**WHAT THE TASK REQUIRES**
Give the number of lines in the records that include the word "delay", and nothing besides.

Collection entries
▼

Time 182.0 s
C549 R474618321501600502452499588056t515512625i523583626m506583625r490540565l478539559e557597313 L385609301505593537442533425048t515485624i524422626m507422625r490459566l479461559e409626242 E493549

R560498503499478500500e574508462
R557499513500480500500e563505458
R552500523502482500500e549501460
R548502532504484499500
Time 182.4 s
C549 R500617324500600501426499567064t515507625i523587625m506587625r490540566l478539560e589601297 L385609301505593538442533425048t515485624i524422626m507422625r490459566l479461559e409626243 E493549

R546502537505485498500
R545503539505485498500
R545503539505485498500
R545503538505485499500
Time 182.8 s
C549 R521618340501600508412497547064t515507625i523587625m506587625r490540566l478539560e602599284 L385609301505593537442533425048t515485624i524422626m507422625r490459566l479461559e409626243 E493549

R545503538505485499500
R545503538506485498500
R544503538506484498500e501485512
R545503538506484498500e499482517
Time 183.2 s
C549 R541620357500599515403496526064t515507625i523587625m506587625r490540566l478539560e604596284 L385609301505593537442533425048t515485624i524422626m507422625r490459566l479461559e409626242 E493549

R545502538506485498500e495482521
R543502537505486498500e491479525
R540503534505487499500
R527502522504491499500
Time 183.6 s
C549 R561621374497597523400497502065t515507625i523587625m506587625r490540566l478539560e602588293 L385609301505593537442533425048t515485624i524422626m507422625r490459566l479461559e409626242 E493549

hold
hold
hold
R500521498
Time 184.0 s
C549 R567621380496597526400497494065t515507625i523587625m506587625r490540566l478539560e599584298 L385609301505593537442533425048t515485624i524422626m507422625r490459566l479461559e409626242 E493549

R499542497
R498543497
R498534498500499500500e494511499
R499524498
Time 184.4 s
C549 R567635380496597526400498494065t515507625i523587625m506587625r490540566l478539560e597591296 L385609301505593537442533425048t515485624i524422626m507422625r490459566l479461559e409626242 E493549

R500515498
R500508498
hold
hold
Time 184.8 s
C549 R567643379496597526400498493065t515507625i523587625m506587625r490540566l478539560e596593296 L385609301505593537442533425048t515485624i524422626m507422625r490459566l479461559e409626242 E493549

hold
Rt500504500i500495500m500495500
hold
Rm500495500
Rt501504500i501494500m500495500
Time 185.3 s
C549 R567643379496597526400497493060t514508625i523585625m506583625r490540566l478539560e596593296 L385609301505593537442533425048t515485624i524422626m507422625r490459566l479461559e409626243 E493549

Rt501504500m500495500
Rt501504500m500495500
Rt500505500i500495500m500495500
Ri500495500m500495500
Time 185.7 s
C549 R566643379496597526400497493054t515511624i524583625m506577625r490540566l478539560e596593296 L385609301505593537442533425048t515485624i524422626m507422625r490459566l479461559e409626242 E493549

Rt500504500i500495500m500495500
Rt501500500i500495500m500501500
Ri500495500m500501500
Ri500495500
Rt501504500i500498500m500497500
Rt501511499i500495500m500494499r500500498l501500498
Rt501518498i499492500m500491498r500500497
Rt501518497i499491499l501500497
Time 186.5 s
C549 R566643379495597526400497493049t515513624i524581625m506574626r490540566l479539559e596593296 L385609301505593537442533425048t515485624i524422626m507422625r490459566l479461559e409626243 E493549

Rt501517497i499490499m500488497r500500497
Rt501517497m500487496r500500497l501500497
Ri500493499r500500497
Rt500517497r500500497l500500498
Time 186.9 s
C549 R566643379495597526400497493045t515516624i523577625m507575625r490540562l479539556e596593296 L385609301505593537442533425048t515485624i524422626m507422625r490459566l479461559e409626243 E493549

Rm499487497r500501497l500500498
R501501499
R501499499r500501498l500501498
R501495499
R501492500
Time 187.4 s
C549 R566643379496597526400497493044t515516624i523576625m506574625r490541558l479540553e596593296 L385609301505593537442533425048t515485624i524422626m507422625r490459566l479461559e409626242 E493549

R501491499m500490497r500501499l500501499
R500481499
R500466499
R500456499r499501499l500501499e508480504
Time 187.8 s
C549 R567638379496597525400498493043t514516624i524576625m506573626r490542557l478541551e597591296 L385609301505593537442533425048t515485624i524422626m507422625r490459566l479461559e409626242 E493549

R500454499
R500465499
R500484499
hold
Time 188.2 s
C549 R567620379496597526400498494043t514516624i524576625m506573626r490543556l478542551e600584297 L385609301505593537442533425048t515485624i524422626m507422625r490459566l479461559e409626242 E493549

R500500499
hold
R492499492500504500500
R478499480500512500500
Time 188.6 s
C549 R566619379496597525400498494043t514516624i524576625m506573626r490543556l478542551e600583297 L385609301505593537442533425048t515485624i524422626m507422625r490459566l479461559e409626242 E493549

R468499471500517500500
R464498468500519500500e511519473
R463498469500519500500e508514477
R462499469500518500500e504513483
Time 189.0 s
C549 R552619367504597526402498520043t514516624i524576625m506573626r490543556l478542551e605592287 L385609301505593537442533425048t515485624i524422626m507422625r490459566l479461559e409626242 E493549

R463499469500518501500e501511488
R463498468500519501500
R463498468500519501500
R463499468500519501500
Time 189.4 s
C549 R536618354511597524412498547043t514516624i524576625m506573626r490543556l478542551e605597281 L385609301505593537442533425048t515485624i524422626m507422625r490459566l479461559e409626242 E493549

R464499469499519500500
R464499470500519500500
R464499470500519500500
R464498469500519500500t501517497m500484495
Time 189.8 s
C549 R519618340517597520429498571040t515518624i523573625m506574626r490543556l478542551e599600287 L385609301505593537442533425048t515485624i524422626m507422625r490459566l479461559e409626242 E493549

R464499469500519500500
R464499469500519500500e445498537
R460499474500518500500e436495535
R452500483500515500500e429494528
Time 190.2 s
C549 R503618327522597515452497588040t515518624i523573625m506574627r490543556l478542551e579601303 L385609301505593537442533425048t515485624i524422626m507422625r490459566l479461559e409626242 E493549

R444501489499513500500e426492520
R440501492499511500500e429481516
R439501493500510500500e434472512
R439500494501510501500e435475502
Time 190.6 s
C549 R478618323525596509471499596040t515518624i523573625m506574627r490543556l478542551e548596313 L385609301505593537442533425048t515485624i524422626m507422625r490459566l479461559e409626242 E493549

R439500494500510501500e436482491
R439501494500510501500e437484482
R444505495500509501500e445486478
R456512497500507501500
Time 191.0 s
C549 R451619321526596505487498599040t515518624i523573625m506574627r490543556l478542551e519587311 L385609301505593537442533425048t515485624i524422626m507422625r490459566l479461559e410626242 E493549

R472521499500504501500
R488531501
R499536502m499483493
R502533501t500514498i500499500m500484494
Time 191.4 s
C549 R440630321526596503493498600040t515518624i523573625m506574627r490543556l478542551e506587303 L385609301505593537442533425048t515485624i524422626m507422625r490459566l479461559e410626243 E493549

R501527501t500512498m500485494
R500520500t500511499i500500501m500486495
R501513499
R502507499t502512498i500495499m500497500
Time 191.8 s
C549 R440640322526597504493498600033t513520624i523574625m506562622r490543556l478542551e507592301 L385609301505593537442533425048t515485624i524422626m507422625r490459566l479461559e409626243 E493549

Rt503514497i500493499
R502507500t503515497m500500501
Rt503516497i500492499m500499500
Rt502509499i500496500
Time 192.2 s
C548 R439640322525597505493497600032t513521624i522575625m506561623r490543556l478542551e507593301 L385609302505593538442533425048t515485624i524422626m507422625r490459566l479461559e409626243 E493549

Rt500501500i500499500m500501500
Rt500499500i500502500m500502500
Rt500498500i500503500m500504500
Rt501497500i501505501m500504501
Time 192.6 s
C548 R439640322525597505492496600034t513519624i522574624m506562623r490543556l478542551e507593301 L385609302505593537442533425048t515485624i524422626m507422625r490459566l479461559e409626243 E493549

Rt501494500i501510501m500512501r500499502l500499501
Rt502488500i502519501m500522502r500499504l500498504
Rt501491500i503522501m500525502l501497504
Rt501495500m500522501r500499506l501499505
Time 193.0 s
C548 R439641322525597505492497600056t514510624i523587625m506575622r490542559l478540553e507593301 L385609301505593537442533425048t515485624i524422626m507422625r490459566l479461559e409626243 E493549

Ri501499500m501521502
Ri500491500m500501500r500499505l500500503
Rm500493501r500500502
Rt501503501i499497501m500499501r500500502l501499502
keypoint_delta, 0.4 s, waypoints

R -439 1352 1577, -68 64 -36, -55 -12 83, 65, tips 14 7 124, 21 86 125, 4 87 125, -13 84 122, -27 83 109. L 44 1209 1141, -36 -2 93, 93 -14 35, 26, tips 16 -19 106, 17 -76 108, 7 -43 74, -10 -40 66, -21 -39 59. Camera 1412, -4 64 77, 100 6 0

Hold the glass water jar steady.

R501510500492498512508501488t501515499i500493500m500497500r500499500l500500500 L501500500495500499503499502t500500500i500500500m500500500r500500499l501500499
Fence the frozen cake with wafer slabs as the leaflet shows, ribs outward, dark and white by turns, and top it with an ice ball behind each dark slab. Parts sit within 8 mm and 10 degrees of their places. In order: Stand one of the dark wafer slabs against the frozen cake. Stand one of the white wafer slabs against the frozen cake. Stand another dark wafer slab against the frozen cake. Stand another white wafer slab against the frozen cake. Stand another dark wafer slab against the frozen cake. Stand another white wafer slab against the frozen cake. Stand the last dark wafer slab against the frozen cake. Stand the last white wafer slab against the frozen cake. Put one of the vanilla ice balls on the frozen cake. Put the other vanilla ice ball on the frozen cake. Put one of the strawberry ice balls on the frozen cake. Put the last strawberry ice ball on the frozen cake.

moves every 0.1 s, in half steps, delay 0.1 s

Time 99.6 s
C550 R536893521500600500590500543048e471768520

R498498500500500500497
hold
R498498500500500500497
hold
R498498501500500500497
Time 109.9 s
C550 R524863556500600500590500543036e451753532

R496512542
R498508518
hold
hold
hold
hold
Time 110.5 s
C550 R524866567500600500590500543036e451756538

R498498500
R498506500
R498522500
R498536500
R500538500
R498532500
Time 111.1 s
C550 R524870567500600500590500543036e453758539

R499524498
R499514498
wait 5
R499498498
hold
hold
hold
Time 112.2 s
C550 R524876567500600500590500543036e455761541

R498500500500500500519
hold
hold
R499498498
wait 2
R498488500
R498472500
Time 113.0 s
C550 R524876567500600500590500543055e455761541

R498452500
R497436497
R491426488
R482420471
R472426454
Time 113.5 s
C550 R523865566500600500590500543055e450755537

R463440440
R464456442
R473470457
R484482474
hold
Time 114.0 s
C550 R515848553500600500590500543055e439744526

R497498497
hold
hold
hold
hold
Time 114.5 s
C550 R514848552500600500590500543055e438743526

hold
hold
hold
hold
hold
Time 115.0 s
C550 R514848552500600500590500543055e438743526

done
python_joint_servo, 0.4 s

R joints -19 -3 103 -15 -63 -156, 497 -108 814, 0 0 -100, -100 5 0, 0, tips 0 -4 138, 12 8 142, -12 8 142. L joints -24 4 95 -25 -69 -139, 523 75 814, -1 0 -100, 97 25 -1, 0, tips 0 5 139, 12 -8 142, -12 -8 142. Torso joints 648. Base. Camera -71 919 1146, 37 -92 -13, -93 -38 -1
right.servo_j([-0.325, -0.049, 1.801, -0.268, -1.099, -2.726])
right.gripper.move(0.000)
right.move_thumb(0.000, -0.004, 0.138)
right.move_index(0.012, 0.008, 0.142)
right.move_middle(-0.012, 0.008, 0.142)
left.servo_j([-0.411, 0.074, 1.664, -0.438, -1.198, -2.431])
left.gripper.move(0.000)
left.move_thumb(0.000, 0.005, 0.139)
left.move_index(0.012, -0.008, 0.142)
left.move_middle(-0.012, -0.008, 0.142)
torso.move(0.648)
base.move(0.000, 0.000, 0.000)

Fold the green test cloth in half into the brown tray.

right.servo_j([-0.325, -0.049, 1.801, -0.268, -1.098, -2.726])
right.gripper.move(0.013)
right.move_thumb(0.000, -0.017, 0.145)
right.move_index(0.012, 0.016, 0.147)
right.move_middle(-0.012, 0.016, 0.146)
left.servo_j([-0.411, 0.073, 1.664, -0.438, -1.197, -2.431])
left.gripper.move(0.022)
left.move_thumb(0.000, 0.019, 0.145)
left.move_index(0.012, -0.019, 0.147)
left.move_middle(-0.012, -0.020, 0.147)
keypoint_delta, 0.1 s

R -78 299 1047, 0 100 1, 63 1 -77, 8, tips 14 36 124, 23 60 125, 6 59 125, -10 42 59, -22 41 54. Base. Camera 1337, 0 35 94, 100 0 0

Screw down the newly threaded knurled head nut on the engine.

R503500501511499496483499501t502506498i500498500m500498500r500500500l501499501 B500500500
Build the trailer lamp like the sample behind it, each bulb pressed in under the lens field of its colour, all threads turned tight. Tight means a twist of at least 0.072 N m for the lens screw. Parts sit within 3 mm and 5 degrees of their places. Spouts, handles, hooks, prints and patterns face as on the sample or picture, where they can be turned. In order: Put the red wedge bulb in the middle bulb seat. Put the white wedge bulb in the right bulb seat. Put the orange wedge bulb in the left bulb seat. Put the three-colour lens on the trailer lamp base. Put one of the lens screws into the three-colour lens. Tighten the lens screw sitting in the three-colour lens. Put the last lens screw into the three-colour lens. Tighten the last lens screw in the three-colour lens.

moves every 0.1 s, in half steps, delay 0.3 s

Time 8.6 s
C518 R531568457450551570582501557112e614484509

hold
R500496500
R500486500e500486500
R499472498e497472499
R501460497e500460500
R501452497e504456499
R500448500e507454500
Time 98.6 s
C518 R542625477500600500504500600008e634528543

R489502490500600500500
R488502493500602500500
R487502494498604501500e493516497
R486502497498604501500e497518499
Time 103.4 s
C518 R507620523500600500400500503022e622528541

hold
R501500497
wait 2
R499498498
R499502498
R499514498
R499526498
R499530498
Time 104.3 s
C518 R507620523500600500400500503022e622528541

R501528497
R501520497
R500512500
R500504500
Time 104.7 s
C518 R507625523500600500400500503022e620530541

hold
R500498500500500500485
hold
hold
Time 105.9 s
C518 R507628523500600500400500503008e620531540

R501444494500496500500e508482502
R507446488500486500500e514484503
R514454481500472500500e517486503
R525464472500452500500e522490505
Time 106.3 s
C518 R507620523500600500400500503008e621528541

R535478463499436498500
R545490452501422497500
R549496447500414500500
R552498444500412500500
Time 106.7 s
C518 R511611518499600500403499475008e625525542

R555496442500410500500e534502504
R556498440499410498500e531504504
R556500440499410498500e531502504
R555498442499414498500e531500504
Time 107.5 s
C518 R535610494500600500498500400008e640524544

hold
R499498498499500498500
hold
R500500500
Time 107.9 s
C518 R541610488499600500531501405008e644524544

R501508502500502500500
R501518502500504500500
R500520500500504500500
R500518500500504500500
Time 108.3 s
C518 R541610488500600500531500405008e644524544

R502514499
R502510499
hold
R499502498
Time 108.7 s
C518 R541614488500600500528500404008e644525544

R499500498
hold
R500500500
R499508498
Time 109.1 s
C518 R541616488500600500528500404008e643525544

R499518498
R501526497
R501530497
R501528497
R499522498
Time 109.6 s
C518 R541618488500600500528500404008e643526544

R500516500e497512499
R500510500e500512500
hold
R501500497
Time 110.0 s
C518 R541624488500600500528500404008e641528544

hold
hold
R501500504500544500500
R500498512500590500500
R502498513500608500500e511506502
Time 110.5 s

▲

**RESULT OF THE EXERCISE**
2